Page 1 of 1
Reading pipe delimited; but some columns missing
Posted: Fri Oct 04, 2013 2:57 am
by karumudi7
Hi,
I have a pipe delimited file with 3 columns. But for some records at the end there are some missing fields and pipes (delimiter) is also not availble.
How can I read that file without losing any records!
Sample File:
Code: Select all
Name|Email|Country
ABC|abc@gmail.com|USA
DEF|
GHXY||INDIA
Here the problem is with second record, while reading the file I am getting only 2 records. Second one is rejected with error "Email" column not found...
Need to load these 3 records into the table, if data is not available NULL will be loaded for the purticular column.
Thanks!
Posted: Fri Oct 04, 2013 3:28 am
by ArndW
This was easier in Server, but there should be a way to do this in parallel jobs. Is this sequential file defined with variable field/record length and with a <cr><lf> or <lf> line terminator?

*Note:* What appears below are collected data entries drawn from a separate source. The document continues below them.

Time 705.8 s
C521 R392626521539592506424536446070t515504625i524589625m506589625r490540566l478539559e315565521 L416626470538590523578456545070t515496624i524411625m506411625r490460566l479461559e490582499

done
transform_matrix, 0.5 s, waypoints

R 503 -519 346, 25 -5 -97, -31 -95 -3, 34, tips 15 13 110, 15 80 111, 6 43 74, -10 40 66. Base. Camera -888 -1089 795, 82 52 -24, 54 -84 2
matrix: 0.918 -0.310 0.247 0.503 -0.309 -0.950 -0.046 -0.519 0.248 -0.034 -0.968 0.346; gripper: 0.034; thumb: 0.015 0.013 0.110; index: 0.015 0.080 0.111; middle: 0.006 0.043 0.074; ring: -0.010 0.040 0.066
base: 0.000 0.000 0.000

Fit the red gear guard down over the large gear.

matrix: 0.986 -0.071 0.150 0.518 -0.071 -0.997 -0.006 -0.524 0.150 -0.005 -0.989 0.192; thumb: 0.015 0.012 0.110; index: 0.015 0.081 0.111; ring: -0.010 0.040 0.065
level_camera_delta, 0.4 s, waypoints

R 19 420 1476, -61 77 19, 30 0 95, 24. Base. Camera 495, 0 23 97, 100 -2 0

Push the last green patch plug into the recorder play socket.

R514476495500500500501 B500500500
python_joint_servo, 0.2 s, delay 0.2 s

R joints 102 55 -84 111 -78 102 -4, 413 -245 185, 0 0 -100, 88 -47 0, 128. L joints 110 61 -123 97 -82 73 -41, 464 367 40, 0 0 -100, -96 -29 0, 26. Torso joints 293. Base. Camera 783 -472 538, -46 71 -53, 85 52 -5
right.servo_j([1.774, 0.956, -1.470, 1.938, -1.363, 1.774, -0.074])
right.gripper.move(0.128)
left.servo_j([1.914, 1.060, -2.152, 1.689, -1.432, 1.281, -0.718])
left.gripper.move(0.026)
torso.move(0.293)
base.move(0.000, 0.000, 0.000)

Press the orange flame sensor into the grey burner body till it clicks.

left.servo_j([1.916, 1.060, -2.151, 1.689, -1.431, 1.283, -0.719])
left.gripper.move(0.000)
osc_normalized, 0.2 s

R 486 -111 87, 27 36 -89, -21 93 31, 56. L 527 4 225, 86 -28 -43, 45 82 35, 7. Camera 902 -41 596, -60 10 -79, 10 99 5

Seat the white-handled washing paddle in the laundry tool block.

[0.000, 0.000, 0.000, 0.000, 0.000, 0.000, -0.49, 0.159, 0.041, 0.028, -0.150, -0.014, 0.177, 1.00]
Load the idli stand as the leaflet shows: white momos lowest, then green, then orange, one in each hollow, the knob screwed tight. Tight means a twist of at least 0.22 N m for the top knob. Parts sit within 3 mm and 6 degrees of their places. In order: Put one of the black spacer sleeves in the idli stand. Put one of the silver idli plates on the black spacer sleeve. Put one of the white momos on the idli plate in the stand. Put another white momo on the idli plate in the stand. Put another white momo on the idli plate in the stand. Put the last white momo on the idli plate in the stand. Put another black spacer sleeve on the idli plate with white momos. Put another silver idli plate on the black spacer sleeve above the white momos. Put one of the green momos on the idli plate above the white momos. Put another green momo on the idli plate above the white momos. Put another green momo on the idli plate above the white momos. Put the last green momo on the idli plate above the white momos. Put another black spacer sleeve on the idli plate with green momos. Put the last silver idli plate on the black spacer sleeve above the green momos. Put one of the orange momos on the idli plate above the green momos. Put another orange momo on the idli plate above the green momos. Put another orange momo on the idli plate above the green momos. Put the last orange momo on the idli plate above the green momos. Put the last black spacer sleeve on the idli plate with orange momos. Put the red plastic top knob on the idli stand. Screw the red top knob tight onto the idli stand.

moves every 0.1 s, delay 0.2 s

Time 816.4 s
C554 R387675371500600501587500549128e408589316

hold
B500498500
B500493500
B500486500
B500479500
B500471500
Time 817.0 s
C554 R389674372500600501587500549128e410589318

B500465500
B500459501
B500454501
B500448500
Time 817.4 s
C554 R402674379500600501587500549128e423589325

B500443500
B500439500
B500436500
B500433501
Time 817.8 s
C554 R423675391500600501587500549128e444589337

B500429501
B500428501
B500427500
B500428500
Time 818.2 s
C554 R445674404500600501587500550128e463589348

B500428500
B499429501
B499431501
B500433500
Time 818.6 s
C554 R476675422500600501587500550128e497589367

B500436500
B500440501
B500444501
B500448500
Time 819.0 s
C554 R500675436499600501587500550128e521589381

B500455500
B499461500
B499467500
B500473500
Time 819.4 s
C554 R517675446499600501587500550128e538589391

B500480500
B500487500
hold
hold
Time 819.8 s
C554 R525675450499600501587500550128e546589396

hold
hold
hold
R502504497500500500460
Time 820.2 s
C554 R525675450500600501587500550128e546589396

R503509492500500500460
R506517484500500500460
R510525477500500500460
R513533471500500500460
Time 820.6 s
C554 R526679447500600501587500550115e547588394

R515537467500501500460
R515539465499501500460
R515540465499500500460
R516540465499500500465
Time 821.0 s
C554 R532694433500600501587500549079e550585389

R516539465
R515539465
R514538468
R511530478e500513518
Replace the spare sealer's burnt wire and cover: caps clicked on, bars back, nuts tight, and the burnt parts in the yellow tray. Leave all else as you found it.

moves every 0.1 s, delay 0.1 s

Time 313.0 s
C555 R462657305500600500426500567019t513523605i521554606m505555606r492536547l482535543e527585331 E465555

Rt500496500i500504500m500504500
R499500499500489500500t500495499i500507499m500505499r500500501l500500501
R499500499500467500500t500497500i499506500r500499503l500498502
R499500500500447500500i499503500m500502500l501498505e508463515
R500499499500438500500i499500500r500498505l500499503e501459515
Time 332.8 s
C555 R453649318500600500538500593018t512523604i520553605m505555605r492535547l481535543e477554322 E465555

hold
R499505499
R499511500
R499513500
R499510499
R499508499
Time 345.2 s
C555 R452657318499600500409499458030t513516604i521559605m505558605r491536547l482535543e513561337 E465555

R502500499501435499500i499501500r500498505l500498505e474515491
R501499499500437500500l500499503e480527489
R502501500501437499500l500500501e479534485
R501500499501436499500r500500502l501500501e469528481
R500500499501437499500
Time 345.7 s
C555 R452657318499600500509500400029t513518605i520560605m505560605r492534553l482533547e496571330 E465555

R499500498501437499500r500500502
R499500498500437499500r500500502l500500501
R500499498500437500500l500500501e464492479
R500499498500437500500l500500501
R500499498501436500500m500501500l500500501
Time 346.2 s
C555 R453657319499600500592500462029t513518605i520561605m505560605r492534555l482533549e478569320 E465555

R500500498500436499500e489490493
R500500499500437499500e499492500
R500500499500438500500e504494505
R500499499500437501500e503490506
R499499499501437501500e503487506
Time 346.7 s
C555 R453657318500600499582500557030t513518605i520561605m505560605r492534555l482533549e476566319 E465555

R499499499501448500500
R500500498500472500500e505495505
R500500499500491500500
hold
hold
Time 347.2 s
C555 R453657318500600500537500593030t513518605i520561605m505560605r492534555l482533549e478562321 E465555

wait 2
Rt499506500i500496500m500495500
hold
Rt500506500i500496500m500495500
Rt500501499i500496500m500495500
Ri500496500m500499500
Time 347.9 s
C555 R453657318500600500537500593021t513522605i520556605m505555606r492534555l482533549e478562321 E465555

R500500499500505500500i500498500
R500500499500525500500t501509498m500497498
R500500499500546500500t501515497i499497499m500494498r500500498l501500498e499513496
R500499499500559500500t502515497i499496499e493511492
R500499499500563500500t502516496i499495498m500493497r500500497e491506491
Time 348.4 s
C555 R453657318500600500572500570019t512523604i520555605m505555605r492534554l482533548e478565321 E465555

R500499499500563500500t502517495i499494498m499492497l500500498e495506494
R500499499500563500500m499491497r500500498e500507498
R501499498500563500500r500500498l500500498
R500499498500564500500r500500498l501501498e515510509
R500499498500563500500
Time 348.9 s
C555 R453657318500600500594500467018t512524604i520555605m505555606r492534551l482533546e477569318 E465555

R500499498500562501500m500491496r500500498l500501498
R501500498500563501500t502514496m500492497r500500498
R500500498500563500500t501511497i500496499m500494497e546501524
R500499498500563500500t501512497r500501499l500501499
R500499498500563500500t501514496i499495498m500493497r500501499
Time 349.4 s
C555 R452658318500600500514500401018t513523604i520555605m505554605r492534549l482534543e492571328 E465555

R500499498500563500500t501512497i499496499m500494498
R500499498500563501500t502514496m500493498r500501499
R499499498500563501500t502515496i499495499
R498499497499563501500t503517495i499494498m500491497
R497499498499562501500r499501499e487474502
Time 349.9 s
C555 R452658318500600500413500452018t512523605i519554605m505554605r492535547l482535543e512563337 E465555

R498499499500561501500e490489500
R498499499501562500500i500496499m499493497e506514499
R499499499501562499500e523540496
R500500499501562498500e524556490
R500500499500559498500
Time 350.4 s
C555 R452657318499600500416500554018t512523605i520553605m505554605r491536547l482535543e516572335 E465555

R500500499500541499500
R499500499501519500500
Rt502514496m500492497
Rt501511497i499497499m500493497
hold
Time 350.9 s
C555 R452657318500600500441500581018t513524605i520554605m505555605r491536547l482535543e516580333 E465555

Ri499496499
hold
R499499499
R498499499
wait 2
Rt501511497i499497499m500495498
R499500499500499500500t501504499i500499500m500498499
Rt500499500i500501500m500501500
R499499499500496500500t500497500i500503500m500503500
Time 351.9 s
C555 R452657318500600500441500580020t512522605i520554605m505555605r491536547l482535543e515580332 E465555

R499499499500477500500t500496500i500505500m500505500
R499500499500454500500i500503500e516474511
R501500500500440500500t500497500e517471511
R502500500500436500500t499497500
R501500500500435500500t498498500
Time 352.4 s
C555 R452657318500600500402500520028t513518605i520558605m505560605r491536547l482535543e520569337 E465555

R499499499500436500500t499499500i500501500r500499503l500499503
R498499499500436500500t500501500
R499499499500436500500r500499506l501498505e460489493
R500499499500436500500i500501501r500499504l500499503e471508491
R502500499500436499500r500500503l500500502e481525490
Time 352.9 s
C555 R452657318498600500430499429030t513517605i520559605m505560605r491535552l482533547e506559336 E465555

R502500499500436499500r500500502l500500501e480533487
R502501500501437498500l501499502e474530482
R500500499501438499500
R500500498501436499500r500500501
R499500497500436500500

Posted: Fri Oct 04, 2013 3:41 am
by ArndW
I experimented a bit and while there is no equivalent to the server "missing columns" mode, you can put in the following filter condition:
Code: Select all
awk 'BEGIN {FS = OFS = "|"} {$3 = $3; print}'
This will pad each input line to make exactly 3 pipe delimited fields; then you need to handle the empty strings appropriately in your job.
Posted: Fri Oct 04, 2013 4:05 am
by karumudi7
ArndW wrote:I experimented a bit and while there is no equivalent to the server "missing columns" mode, you can put in the following filter condition:
Code: Select all
awk 'BEGIN {FS = OFS = "|"} ...[/quote]
Unable to read, Premium content. :(
Posted: Fri Oct 04, 2013 4:37 am
by arunkumarmm
Never mind about your column delimiter. Read the whole record as one single column and split it up inside the transformer using field.
Posted: Fri Oct 04, 2013 5:15 am
by ray.wurlod
Use a server Sequential File stage in a server Shared Container and make use of its excellent missing columns functionality.
Or, if it's a small to medium sized file, use a server job entirely.
Posted: Sun Oct 06, 2013 10:17 am
by rsomiset
Did you try to read the whole record as 1 single column in source stage and then split using Field function in a transformer stage using delimiter(pipe in this case)?